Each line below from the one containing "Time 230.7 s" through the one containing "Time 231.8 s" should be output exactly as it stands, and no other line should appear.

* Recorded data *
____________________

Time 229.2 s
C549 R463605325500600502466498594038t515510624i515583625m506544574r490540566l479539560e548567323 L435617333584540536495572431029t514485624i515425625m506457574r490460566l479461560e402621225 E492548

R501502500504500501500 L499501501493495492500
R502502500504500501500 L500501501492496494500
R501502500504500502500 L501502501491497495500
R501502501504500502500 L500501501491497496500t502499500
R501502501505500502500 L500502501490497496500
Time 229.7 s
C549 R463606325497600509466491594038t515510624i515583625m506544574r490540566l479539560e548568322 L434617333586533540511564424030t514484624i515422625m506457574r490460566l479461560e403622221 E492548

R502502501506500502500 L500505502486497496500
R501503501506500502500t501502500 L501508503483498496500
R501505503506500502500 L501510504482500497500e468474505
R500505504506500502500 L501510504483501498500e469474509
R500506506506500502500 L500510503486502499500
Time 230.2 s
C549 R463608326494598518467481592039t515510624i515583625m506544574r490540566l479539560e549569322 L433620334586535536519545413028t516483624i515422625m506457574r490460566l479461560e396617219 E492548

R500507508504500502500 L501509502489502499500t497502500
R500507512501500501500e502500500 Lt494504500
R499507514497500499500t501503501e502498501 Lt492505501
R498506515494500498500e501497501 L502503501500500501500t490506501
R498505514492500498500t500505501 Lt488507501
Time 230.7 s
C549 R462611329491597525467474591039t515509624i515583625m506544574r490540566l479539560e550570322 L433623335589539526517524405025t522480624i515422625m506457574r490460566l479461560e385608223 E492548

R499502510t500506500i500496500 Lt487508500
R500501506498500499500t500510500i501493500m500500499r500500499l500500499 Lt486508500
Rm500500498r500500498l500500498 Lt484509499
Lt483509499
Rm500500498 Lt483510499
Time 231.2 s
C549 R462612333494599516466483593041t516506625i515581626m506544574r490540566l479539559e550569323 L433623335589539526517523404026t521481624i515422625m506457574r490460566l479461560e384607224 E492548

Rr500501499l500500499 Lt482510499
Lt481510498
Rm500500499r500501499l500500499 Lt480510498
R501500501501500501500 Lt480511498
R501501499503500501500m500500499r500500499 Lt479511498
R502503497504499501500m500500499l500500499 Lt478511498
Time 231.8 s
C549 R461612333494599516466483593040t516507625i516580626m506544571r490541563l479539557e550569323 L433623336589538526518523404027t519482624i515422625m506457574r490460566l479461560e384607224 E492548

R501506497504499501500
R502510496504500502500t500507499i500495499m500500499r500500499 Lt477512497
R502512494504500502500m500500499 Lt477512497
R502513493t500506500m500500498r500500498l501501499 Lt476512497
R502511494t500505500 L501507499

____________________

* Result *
Time 230.7 s
C549 R462611329491597525467474591039t515509624i515583625m506544574r490540566l479539560e550570322 L433623335589539526517524405025t522480624i515422625m506457574r490460566l479461560e385608223 E492548

R499502510t500506500i500496500 Lt487508500
R500501506498500499500t500510500i501493500m500500499r500500499l500500499 Lt486508500
Rm500500498r500500498l500500498 Lt484509499
Lt483509499
Rm500500498 Lt483510499
Time 231.2 s
C549 R462612333494599516466483593041t516506625i515581626m506544574r490540566l479539559e550569323 L433623335589539526517523404026t521481624i515422625m506457574r490460566l479461560e384607224 E492548

Rr500501499l500500499 Lt482510499
Lt481510498
Rm500500499r500501499l500500499 Lt480510498
R501500501501500501500 Lt480511498
R501501499503500501500m500500499r500500499 Lt479511498
R502503497504499501500m500500499l500500499 Lt478511498
Time 231.8 s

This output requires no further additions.